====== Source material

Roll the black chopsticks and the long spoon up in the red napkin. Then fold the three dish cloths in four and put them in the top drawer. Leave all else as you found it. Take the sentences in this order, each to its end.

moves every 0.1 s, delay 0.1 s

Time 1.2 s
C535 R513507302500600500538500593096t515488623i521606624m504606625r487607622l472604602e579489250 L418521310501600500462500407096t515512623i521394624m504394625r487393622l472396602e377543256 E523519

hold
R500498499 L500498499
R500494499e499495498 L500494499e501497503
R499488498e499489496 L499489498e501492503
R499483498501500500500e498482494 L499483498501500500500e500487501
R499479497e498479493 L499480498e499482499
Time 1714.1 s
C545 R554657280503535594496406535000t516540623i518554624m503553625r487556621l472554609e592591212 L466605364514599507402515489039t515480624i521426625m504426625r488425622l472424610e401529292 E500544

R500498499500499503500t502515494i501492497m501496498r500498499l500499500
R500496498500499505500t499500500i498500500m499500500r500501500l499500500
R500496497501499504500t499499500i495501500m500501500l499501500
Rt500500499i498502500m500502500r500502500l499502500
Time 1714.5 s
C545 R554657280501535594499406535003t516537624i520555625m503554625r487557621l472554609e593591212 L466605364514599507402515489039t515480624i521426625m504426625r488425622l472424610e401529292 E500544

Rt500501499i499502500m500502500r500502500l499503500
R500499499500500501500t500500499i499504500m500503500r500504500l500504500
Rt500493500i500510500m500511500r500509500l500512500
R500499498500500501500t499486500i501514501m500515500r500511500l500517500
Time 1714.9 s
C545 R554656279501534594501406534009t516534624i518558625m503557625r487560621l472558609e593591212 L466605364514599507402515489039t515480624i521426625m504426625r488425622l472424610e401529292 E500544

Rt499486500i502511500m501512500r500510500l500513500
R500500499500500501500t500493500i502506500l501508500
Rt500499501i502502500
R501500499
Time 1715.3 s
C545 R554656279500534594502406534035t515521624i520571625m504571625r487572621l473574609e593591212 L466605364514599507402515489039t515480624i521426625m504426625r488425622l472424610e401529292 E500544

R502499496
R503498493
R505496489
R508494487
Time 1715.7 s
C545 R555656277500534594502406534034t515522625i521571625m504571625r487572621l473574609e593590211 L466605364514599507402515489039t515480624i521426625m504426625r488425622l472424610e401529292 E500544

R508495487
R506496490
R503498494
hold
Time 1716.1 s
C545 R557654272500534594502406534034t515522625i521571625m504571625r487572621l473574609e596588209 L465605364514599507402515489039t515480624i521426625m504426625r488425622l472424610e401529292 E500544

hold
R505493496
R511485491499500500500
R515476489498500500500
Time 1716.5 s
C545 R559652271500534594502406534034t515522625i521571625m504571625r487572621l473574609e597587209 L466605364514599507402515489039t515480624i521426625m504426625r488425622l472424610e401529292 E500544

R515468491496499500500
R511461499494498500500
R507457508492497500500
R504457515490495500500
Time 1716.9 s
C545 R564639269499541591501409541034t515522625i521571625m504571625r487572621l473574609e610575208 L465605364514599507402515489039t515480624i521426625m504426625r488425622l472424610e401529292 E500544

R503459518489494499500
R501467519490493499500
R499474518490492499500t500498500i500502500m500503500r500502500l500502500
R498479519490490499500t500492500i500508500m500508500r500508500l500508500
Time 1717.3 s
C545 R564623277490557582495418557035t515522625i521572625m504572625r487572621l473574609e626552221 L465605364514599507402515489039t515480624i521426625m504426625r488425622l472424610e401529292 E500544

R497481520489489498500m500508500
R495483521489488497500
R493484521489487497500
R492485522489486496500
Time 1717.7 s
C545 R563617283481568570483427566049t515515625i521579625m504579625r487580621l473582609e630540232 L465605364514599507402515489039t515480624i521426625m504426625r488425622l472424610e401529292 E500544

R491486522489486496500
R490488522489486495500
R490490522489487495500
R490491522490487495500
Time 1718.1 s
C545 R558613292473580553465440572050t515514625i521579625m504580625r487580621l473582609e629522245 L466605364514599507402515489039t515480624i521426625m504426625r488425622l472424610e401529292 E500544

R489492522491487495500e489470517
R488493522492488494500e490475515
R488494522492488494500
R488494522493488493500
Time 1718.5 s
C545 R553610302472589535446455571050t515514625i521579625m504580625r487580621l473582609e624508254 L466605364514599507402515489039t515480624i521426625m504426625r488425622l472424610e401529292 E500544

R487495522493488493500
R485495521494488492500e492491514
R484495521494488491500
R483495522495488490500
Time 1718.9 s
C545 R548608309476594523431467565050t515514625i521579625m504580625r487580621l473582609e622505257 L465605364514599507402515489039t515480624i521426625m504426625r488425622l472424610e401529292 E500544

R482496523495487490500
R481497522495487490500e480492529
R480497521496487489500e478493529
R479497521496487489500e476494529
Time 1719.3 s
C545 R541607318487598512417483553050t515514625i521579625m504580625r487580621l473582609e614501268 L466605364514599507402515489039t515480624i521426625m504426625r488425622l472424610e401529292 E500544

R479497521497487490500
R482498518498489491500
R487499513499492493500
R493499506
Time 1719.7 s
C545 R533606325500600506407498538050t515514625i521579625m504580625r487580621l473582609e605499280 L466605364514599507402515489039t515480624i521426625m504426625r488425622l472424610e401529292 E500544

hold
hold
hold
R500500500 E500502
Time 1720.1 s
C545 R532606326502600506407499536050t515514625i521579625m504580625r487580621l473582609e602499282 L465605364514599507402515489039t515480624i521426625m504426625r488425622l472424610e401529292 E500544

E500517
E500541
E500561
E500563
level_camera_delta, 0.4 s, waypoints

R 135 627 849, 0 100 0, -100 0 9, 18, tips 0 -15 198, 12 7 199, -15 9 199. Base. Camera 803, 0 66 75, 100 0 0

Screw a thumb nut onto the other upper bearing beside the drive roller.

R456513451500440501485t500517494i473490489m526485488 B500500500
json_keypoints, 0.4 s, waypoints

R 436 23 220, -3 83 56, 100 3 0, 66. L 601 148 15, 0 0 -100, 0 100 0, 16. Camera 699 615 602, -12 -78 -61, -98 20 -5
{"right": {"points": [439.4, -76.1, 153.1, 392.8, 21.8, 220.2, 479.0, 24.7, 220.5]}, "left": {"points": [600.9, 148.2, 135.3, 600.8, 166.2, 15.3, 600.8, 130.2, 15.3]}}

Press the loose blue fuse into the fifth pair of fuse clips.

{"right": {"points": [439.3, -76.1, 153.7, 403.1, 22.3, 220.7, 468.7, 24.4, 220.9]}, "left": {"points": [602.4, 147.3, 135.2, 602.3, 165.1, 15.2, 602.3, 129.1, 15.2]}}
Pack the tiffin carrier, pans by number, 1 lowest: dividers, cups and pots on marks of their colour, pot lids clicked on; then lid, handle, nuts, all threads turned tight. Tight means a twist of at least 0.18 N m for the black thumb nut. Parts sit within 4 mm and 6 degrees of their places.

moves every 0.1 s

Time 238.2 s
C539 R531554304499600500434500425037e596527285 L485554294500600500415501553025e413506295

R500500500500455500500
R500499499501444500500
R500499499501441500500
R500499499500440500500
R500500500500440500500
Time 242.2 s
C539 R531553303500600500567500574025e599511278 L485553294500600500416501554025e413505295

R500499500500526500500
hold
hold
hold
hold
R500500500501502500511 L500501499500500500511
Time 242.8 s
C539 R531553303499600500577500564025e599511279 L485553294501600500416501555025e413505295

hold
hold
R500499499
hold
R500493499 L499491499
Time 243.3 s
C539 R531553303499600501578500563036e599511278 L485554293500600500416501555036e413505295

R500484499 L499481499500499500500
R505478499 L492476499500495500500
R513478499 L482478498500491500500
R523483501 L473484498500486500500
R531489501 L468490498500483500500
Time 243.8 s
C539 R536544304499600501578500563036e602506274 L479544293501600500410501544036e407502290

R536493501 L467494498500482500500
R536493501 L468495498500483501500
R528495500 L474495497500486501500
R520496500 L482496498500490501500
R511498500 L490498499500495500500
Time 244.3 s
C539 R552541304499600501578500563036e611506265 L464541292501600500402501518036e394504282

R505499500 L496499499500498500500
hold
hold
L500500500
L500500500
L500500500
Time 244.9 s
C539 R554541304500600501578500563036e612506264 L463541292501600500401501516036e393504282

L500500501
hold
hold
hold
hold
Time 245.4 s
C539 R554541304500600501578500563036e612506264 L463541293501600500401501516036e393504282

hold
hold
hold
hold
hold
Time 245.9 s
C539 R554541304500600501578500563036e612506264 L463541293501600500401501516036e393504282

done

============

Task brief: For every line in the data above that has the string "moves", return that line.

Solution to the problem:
moves every 0.1 s, delay 0.1 s
moves every 0.1 s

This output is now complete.